Living in the mountains means weathering two main sports seasons, but it’s easy to get tired of throwing out the snowboard to make room for the mountain bike every year when the snow starts to melt a little. Instead, there are some ways to store and minimize the gear you do have, to at least try to make room for it all.

Do you really need that jacket?

Just because JT Holmes might have touched your thinnest down puffy once does not mean you should keep it. Think about the past two winter seasons: What did you use the most? Keep only that. Winters can vary, but in general you want two types of gear. Keep a good, waterproof, heavier jacket for cold days, and a lighter one for warmer days in spring.
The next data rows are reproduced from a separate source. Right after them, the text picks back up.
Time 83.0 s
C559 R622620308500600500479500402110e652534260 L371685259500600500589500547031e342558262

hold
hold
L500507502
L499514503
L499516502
You can plan to wear layers underneath to supplement them, but when it comes to outerwear, you don’t need a ton of options. The same goes for gloves, pants, etc.
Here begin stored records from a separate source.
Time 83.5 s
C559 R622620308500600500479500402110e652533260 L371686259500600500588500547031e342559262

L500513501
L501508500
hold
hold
Pack down the soft winter stuff

Softgoods (like the above-mentioned clothing) can take up a lot of room in the closet when hung up, but pack down easily when stored. When transitioning from winter to summer, buy a couple of plastic storage bins or some vacuum bags. Tightly pack your winter jackets, pants, gloves, and ski socks away and move them to the basement. Buying bins of the same brand or size ensures they will stack well. Then, think about what you plan to wear in summer. Re-organizing clothes in a way that the long-sleeved shirts and pants are now at the back of your shelves, will make the warm-weather clothes easier to access.

Utilize vertical space

Summer gear is especially bulky. Once you pull your mountain bike out of storage, consider hanging it from a hook on the ceiling to save space. Plus, when you have friends over you’ll look like you ride every day, even if it hangs there all season. Do the same with a paddleboard. Find a sturdy corner of the house that’s not in direct sunlight and stand it up. If you’re putting away snowboards or skis, you can stand up the skis in a corner as well. Taking the bindings off snowboards makes it easier to stack together multiple boards, and the bindings can go into their own collective storage bin. If you have an old board with a cool graphic, you can even mount it to some L-shaped brackets and, voilà! Wall shelf.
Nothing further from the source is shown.